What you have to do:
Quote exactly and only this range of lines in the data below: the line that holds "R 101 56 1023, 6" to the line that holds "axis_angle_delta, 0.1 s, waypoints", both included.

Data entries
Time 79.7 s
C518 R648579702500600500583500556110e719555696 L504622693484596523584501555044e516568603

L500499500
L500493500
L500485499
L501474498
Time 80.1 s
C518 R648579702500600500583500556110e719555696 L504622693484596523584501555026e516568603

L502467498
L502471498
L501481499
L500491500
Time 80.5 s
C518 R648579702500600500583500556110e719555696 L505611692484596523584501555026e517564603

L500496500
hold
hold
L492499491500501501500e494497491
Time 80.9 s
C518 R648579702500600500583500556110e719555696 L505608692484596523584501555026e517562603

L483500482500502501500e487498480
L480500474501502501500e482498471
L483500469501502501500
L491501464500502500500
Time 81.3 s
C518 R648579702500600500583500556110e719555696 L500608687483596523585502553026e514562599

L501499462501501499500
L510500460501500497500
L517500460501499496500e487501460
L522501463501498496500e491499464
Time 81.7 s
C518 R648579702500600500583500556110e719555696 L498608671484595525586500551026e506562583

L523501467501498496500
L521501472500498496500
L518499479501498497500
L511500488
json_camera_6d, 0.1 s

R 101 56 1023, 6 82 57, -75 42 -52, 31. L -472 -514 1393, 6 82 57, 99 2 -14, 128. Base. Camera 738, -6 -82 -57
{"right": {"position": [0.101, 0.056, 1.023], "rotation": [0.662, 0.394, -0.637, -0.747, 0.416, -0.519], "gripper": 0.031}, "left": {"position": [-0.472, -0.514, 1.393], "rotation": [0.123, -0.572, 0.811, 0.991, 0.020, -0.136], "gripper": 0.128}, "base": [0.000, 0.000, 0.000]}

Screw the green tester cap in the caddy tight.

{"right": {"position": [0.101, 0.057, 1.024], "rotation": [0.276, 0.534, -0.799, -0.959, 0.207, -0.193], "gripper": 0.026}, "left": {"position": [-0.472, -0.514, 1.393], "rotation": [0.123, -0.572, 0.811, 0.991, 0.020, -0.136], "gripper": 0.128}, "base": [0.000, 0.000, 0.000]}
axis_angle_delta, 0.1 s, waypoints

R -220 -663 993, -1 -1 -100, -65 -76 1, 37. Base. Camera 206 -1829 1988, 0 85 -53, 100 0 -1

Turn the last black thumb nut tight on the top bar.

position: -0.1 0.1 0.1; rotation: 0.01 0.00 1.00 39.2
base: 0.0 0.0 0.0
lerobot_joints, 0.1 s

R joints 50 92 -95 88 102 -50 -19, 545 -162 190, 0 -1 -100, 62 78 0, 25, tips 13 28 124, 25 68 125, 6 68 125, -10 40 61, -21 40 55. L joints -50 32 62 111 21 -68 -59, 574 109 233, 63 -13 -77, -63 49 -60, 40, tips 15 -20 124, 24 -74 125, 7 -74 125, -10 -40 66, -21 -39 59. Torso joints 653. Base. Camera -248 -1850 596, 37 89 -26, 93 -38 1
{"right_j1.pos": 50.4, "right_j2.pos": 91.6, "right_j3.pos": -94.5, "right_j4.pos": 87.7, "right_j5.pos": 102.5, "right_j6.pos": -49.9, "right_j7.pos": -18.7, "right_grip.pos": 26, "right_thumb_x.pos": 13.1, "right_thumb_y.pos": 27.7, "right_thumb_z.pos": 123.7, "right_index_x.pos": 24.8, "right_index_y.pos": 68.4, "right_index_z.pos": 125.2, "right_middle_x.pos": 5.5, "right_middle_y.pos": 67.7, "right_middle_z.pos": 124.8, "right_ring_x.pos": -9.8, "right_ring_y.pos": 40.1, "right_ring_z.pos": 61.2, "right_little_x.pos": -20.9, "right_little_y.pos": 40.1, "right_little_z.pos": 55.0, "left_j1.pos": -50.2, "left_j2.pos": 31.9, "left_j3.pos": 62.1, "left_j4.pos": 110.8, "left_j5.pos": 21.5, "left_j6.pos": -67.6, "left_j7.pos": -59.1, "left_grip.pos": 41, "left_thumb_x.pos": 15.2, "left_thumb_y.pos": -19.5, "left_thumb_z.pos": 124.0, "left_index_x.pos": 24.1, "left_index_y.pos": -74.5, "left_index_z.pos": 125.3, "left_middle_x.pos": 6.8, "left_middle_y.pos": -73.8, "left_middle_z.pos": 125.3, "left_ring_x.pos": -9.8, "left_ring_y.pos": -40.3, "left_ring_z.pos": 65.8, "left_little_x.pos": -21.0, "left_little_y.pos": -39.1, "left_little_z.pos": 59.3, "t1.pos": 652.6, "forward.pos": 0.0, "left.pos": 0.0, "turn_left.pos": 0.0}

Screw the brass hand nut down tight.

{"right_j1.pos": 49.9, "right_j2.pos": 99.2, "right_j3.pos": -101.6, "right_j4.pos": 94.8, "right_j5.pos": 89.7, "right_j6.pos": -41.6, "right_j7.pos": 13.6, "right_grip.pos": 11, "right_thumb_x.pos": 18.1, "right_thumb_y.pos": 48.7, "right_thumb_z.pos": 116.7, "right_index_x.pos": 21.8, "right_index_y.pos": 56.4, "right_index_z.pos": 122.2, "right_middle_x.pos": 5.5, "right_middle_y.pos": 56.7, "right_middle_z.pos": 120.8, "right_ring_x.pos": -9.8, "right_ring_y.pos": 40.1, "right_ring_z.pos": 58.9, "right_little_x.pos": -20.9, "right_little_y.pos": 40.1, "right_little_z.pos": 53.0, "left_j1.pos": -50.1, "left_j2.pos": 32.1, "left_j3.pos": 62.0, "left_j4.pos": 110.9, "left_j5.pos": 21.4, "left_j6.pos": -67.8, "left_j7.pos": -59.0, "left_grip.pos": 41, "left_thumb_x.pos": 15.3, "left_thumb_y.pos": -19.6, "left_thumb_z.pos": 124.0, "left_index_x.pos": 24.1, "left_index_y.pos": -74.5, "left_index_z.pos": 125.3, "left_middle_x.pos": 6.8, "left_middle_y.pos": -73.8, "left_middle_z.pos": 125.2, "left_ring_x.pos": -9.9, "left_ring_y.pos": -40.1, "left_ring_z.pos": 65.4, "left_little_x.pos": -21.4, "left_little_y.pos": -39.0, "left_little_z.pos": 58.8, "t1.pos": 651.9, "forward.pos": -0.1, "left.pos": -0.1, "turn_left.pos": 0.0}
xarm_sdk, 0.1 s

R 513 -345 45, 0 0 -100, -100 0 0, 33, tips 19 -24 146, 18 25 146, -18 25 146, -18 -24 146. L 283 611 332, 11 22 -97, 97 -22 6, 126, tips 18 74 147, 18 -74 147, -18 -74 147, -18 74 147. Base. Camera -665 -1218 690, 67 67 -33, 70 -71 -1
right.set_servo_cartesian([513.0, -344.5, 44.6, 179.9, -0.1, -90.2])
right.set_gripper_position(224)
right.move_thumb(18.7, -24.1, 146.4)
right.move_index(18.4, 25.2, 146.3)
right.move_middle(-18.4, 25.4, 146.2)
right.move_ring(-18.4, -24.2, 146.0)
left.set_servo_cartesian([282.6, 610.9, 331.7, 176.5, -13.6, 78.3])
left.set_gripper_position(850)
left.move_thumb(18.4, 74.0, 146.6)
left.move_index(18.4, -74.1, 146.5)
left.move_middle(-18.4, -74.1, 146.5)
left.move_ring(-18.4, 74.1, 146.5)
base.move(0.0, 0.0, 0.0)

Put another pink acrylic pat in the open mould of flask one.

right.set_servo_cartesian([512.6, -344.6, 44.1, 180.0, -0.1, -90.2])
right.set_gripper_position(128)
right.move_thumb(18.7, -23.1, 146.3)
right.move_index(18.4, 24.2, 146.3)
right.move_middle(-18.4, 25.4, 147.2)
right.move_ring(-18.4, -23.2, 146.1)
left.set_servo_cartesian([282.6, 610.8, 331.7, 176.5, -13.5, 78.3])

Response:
R 101 56 1023, 6 82 57, -75 42 -52, 31. L -472 -514 1393, 6 82 57, 99 2 -14, 128. Base. Camera 738, -6 -82 -57
{"right": {"position": [0.101, 0.056, 1.023], "rotation": [0.662, 0.394, -0.637, -0.747, 0.416, -0.519], "gripper": 0.031}, "left": {"position": [-0.472, -0.514, 1.393], "rotation": [0.123, -0.572, 0.811, 0.991, 0.020, -0.136], "gripper": 0.128}, "base": [0.000, 0.000, 0.000]}

Screw the green tester cap in the caddy tight.

{"right": {"position": [0.101, 0.057, 1.024], "rotation": [0.276, 0.534, -0.799, -0.959, 0.207, -0.193], "gripper": 0.026}, "left": {"position": [-0.472, -0.514, 1.393], "rotation": [0.123, -0.572, 0.811, 0.991, 0.020, -0.136], "gripper": 0.128}, "base": [0.000, 0.000, 0.000]}
axis_angle_delta, 0.1 s, waypoints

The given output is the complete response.